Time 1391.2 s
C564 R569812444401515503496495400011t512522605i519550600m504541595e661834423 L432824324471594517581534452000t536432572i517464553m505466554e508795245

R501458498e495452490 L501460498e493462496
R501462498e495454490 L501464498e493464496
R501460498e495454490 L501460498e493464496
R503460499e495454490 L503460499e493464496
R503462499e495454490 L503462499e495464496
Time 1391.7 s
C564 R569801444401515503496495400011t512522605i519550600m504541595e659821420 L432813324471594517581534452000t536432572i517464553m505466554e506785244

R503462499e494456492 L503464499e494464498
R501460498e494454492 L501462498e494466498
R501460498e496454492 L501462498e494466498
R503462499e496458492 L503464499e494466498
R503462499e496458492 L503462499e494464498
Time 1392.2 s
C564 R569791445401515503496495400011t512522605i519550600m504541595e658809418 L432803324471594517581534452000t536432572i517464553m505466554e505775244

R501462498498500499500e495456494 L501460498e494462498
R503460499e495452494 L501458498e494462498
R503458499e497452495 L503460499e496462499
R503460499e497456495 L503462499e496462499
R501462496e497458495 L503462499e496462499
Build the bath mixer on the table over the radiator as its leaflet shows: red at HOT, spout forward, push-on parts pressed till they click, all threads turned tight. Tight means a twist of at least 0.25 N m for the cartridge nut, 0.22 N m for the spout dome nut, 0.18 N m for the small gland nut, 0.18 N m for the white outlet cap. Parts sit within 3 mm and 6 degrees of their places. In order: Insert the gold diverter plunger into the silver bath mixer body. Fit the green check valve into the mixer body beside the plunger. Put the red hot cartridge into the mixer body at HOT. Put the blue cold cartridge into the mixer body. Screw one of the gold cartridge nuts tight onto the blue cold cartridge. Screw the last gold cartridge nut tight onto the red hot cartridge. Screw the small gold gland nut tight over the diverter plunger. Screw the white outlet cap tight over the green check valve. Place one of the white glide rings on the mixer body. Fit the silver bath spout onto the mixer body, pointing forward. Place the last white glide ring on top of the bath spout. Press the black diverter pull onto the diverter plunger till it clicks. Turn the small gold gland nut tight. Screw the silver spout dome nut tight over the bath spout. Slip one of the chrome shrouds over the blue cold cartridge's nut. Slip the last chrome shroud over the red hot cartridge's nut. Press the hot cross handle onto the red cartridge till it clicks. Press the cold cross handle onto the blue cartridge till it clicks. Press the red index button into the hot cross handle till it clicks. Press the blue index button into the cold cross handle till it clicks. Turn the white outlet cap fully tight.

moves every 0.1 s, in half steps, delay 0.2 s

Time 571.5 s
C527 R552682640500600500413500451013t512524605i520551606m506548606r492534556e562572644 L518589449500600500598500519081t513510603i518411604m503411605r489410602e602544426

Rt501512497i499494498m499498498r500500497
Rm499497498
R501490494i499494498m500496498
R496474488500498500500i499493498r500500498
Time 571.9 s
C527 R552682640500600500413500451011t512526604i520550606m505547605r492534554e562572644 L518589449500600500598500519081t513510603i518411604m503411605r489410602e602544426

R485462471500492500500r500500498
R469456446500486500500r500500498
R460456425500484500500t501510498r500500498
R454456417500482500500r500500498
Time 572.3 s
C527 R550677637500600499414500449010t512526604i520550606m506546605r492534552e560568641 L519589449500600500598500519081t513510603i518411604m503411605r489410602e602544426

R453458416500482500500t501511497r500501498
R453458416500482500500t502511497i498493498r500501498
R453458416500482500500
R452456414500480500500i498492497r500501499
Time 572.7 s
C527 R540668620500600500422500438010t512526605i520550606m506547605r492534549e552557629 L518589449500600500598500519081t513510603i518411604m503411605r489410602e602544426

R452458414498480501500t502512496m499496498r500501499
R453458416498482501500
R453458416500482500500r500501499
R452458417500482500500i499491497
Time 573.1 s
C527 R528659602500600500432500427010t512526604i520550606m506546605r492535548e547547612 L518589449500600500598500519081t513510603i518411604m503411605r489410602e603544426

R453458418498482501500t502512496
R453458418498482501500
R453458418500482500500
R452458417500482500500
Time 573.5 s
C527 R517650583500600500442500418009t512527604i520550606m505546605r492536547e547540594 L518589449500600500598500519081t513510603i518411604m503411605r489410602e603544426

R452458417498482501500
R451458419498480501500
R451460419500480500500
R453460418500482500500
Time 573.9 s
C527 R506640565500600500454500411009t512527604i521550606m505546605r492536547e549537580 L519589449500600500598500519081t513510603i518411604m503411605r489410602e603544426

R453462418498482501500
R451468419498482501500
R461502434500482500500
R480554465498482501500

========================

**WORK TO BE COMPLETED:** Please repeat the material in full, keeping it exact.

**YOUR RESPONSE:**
Time 1391.2 s
C564 R569812444401515503496495400011t512522605i519550600m504541595e661834423 L432824324471594517581534452000t536432572i517464553m505466554e508795245

R501458498e495452490 L501460498e493462496
R501462498e495454490 L501464498e493464496
R501460498e495454490 L501460498e493464496
R503460499e495454490 L503460499e493464496
R503462499e495454490 L503462499e495464496
Time 1391.7 s
C564 R569801444401515503496495400011t512522605i519550600m504541595e659821420 L432813324471594517581534452000t536432572i517464553m505466554e506785244

R503462499e494456492 L503464499e494464498
R501460498e494454492 L501462498e494466498
R501460498e496454492 L501462498e494466498
R503462499e496458492 L503464499e494466498
R503462499e496458492 L503462499e494464498
Time 1392.2 s
C564 R569791445401515503496495400011t512522605i519550600m504541595e658809418 L432803324471594517581534452000t536432572i517464553m505466554e505775244

R501462498498500499500e495456494 L501460498e494462498
R503460499e495452494 L501458498e494462498
R503458499e497452495 L503460499e496462499
R503460499e497456495 L503462499e496462499
R501462496e497458495 L503462499e496462499
Build the bath mixer on the table over the radiator as its leaflet shows: red at HOT, spout forward, push-on parts pressed till they click, all threads turned tight. Tight means a twist of at least 0.25 N m for the cartridge nut, 0.22 N m for the spout dome nut, 0.18 N m for the small gland nut, 0.18 N m for the white outlet cap. Parts sit within 3 mm and 6 degrees of their places. In order: Insert the gold diverter plunger into the silver bath mixer body. Fit the green check valve into the mixer body beside the plunger. Put the red hot cartridge into the mixer body at HOT. Put the blue cold cartridge into the mixer body. Screw one of the gold cartridge nuts tight onto the blue cold cartridge. Screw the last gold cartridge nut tight onto the red hot cartridge. Screw the small gold gland nut tight over the diverter plunger. Screw the white outlet cap tight over the green check valve. Place one of the white glide rings on the mixer body. Fit the silver bath spout onto the mixer body, pointing forward. Place the last white glide ring on top of the bath spout. Press the black diverter pull onto the diverter plunger till it clicks. Turn the small gold gland nut tight. Screw the silver spout dome nut tight over the bath spout. Slip one of the chrome shrouds over the blue cold cartridge's nut. Slip the last chrome shroud over the red hot cartridge's nut. Press the hot cross handle onto the red cartridge till it clicks. Press the cold cross handle onto the blue cartridge till it clicks. Press the red index button into the hot cross handle till it clicks. Press the blue index button into the cold cross handle till it clicks. Turn the white outlet cap fully tight.

moves every 0.1 s, in half steps, delay 0.2 s

Time 571.5 s
C527 R552682640500600500413500451013t512524605i520551606m506548606r492534556e562572644 L518589449500600500598500519081t513510603i518411604m503411605r489410602e602544426

Rt501512497i499494498m499498498r500500497
Rm499497498
R501490494i499494498m500496498
R496474488500498500500i499493498r500500498
Time 571.9 s
C527 R552682640500600500413500451011t512526604i520550606m505547605r492534554e562572644 L518589449500600500598500519081t513510603i518411604m503411605r489410602e602544426

R485462471500492500500r500500498
R469456446500486500500r500500498
R460456425500484500500t501510498r500500498
R454456417500482500500r500500498
Time 572.3 s
C527 R550677637500600499414500449010t512526604i520550606m506546605r492534552e560568641 L519589449500600500598500519081t513510603i518411604m503411605r489410602e602544426

R453458416500482500500t501511497r500501498
R453458416500482500500t502511497i498493498r500501498
R453458416500482500500
R452456414500480500500i498492497r500501499
Time 572.7 s
C527 R540668620500600500422500438010t512526605i520550606m506547605r492534549e552557629 L518589449500600500598500519081t513510603i518411604m503411605r489410602e602544426

R452458414498480501500t502512496m499496498r500501499
R453458416498482501500
R453458416500482500500r500501499
R452458417500482500500i499491497
Time 573.1 s
C527 R528659602500600500432500427010t512526604i520550606m506546605r492535548e547547612 L518589449500600500598500519081t513510603i518411604m503411605r489410602e603544426

R453458418498482501500t502512496
R453458418498482501500
R453458418500482500500
R452458417500482500500
Time 573.5 s
C527 R517650583500600500442500418009t512527604i520550606m505546605r492536547e547540594 L518589449500600500598500519081t513510603i518411604m503411605r489410602e603544426

R452458417498482501500
R451458419498480501500
R451460419500480500500
R453460418500482500500
Time 573.9 s
C527 R506640565500600500454500411009t512527604i521550606m505546605r492536547e549537580 L519589449500600500598500519081t513510603i518411604m503411605r489410602e603544426

R453462418498482501500
R451468419498482501500
R461502434500482500500
R480554465498482501500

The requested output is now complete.